The images below illustrate the overall data flow (a) and verification process from creating a district-level match rate to the beneficiary-level match rate (b) for one indicator, the percentage of women that registered for antenatal care (ANC) in the first trimester against the total number of women that registered for ANC.

a. Overall data flow and checks (1-4)
b. Unit level data flow

3. We built out a rigorous sampling strategy – A strategy that is representative at the district level for all indicators and covers all blocks in the district and different types of facilities.

Key features of our final verification strategy 

  • Sector agnostic: We have been able to employ different versions of this strategy across sectors and indicators as it can plug into multiple contexts with minimal changes based on the data flow. 
  • Covers all levels of the data flow: This strategy captures the breadth and the depth i.e., quantum of data quality issues (match rates at each level).
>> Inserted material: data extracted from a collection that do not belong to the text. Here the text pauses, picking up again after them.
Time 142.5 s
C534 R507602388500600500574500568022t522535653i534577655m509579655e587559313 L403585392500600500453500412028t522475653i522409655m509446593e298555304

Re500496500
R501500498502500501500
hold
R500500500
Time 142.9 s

It allows the administration to focus on areas of improvement – what levels require additional resources – human power, additional capacity training, etc.
  • In-field sampling in under-resourced settings: This process utilizes an in-app random number generator to automatically sample beneficiaries to visit directly from the registers used to report data to HMIS.
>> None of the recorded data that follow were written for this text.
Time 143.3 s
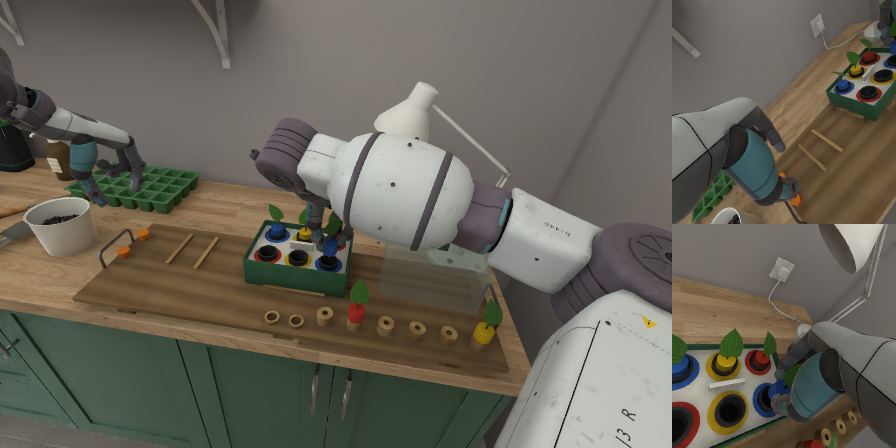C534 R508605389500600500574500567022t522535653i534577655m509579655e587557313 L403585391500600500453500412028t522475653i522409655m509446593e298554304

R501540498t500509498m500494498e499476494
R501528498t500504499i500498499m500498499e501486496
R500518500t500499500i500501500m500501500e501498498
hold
How we operationalized the verification strategy

Our DataDelta teammates, Shreya and Isha, describe the detailed processes and systems set up along with the data collection pipeline to ensure data quality and to facilitate a complex data collection exercise at scale in this post. 
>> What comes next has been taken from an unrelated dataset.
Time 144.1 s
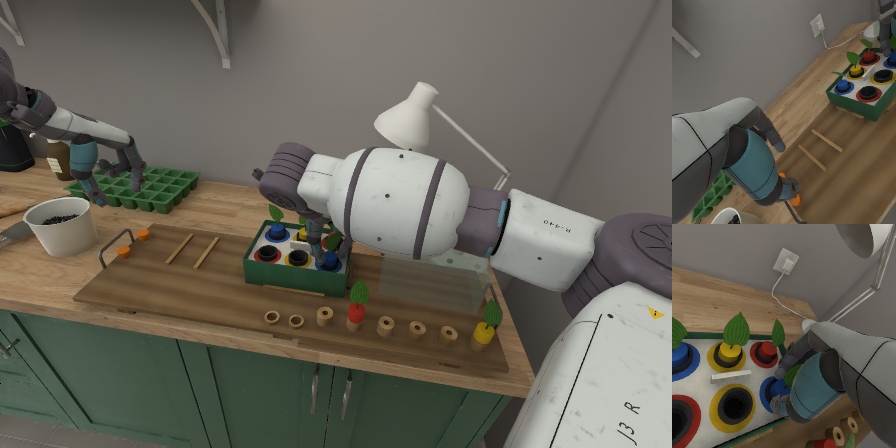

We kept learning from our processes and built an admin-led data verification toolkit for improving local data quality and governance. Our colleague Jasmeet talks about the process here.

In conclusion, IDinsight’s DataDelta team played a crucial role in gathering knowledge and building a solution to the challenges associated with the quality of administrative data. Through our analysis, we found that data quality issues are distributed across sectors and across the data flow and cannot be attributed to only one administrative level. This debunks the colloquial and on-field notion that the majority of errors creep in at the beginning of the data flow i.e., at the beneficiary level. 

Our learnings from this verification exercise have culminated into a tech-based lighter touch admin-led verification toolkit that we’re piloting in Uttar Pradesh to improve data and evidence-driven governance.

Acknowledgements

We deeply appreciate the comments and reviews on this blog from our colleagues at IDinsight. Thank you, Puneet Kaur, Laura Burke, Will Thompson and Vikas Dimble.

Questions or comments? Please share below!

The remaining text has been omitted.